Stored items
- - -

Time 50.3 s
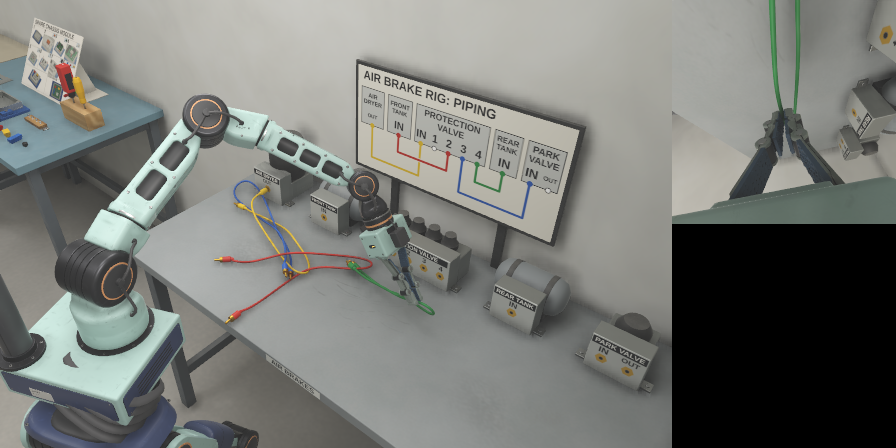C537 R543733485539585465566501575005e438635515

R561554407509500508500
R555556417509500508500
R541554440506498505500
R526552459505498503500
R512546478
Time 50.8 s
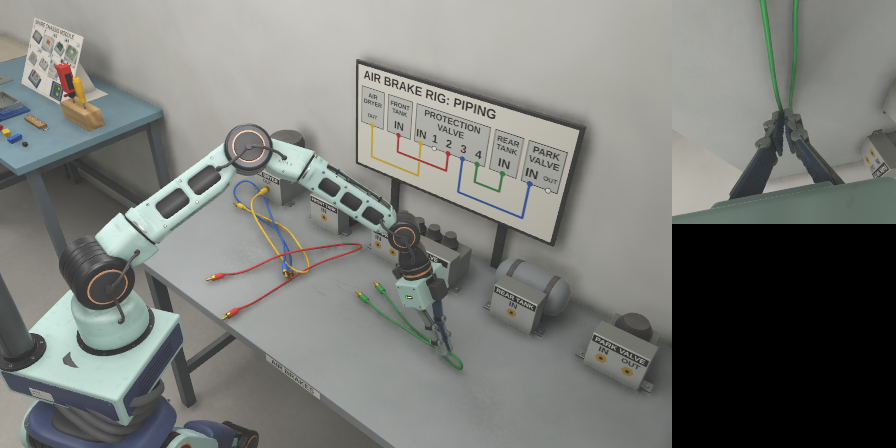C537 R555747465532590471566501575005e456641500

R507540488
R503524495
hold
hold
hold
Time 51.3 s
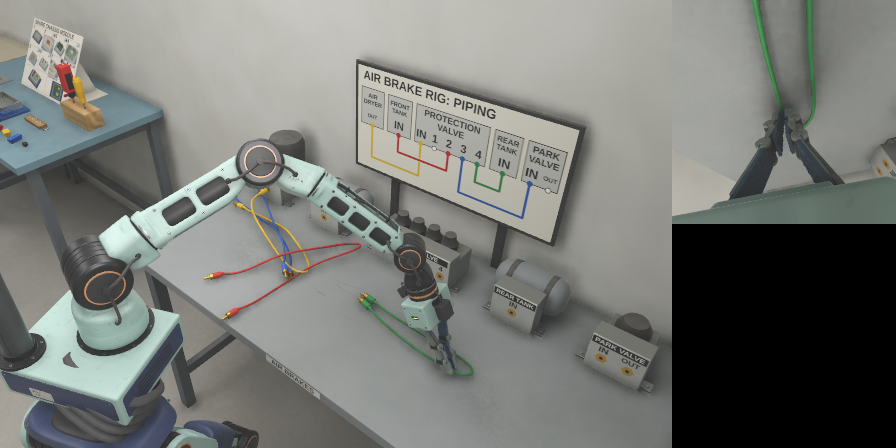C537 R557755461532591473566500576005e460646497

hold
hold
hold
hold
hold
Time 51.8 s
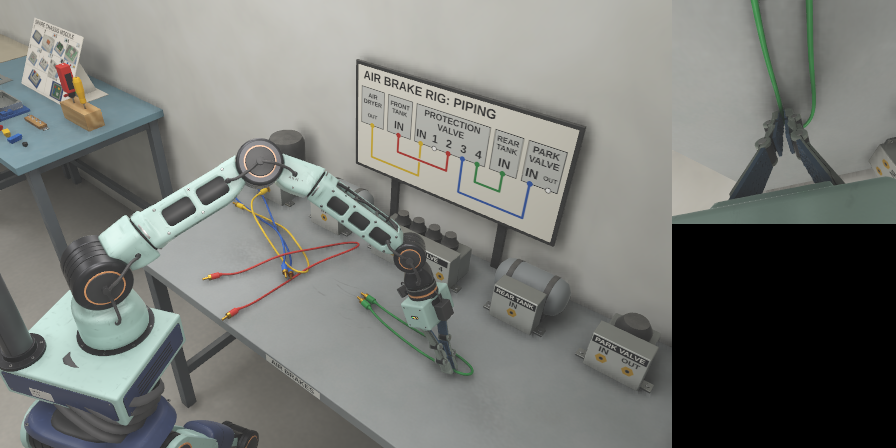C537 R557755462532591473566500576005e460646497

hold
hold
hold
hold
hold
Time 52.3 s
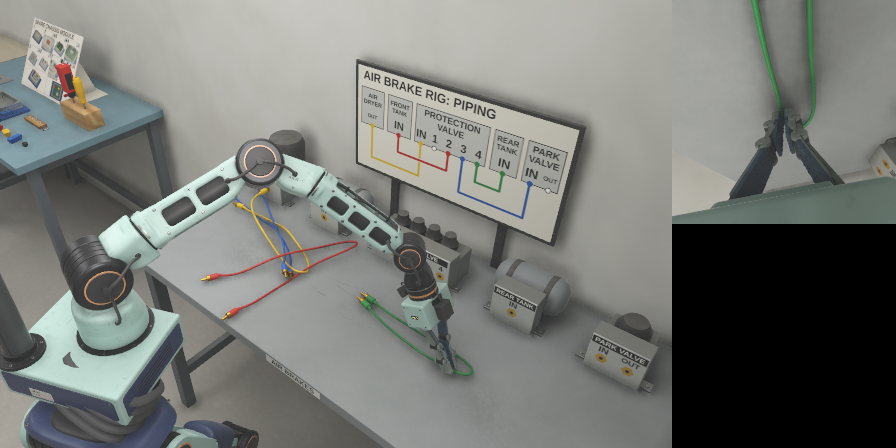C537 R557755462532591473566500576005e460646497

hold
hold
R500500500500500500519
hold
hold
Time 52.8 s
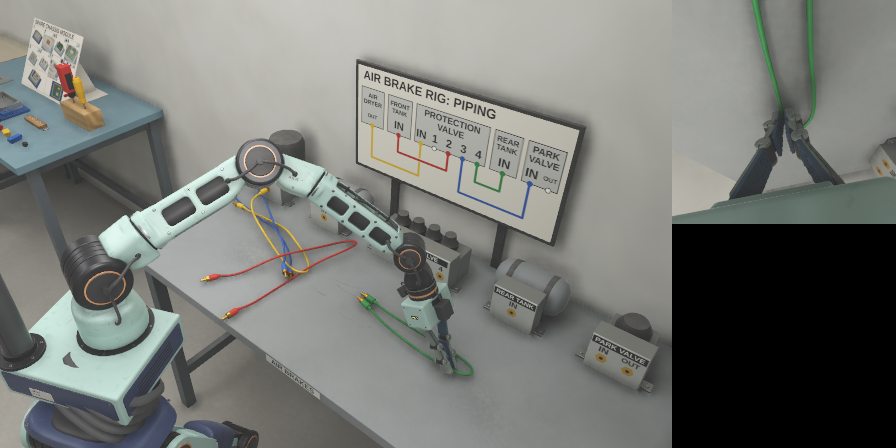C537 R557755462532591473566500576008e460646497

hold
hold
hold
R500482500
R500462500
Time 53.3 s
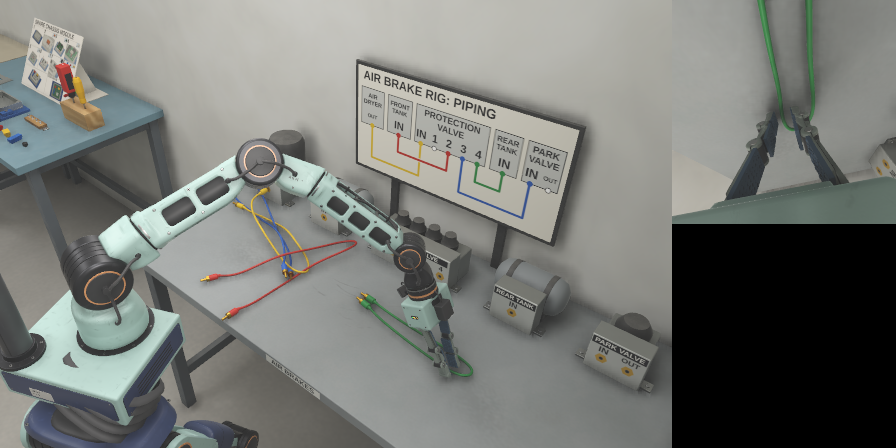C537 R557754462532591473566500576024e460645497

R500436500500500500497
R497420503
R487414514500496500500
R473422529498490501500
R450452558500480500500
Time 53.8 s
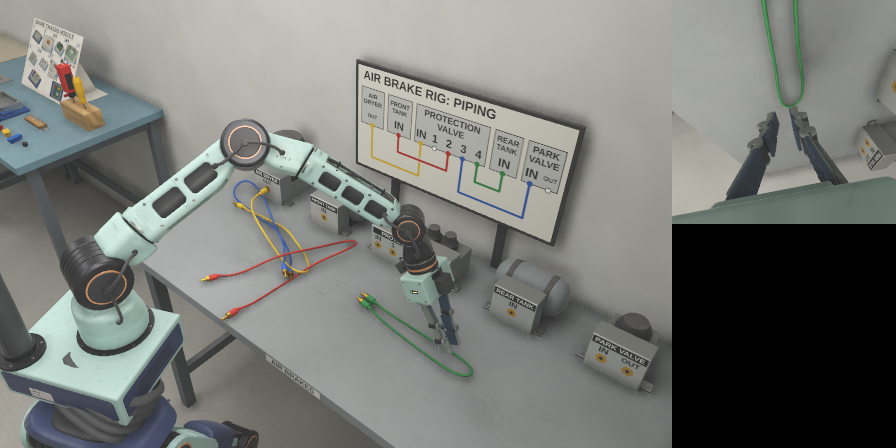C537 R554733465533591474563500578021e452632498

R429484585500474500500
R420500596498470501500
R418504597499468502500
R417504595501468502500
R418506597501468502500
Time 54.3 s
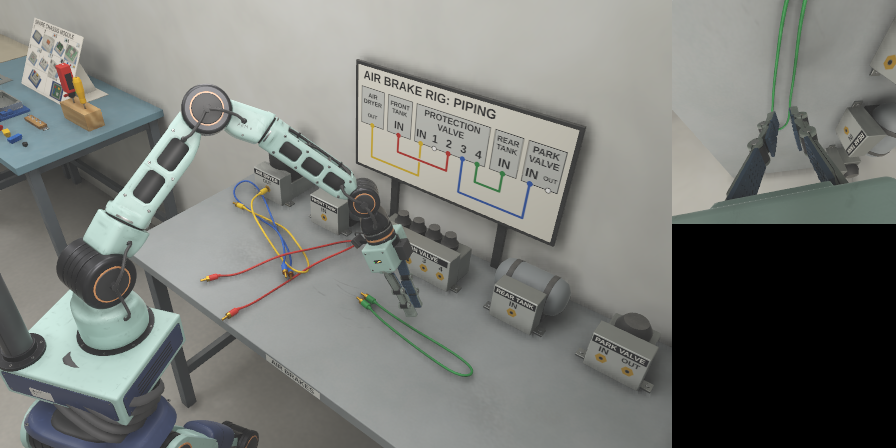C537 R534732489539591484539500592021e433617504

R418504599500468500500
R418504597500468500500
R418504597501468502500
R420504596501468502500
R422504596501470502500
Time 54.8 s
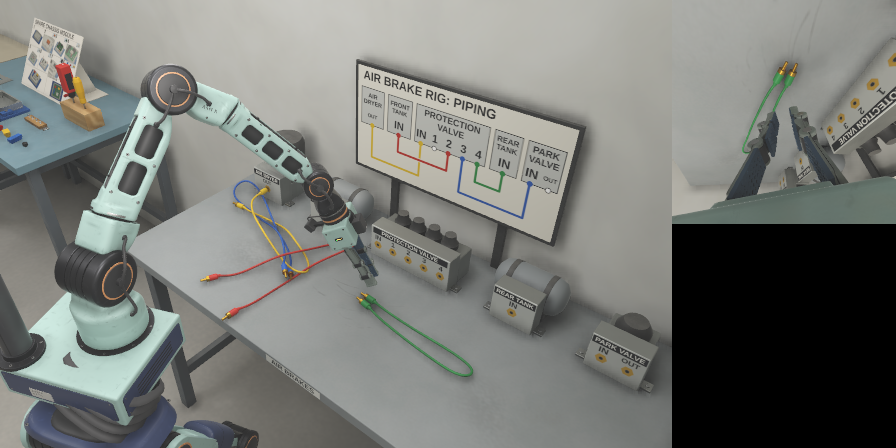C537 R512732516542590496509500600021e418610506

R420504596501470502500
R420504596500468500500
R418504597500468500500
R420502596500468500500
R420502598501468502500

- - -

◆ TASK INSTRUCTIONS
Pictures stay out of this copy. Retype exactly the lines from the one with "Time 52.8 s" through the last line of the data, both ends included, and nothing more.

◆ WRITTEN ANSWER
Time 52.8 s
C537 R557755462532591473566500576008e460646497

hold
hold
hold
R500482500
R500462500
Time 53.3 s
C537 R557754462532591473566500576024e460645497

R500436500500500500497
R497420503
R487414514500496500500
R473422529498490501500
R450452558500480500500
Time 53.8 s
C537 R554733465533591474563500578021e452632498

R429484585500474500500
R420500596498470501500
R418504597499468502500
R417504595501468502500
R418506597501468502500
Time 54.3 s
C537 R534732489539591484539500592021e433617504

R418504599500468500500
R418504597500468500500
R418504597501468502500
R420504596501468502500
R422504596501470502500
Time 54.8 s
C537 R512732516542590496509500600021e418610506

R420504596501470502500
R420504596500468500500
R418504597500468500500
R420502596500468500500
R420502598501468502500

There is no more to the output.